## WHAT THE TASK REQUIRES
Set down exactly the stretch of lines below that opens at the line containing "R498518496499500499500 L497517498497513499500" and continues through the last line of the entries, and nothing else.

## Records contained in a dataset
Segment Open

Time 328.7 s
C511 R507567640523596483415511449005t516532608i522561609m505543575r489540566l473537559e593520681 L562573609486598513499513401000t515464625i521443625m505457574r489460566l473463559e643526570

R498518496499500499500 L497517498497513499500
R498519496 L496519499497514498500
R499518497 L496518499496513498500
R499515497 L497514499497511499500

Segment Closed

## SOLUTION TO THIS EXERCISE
R498518496499500499500 L497517498497513499500
R498519496 L496519499497514498500
R499518497 L496518499496513498500
R499515497 L497514499497511499500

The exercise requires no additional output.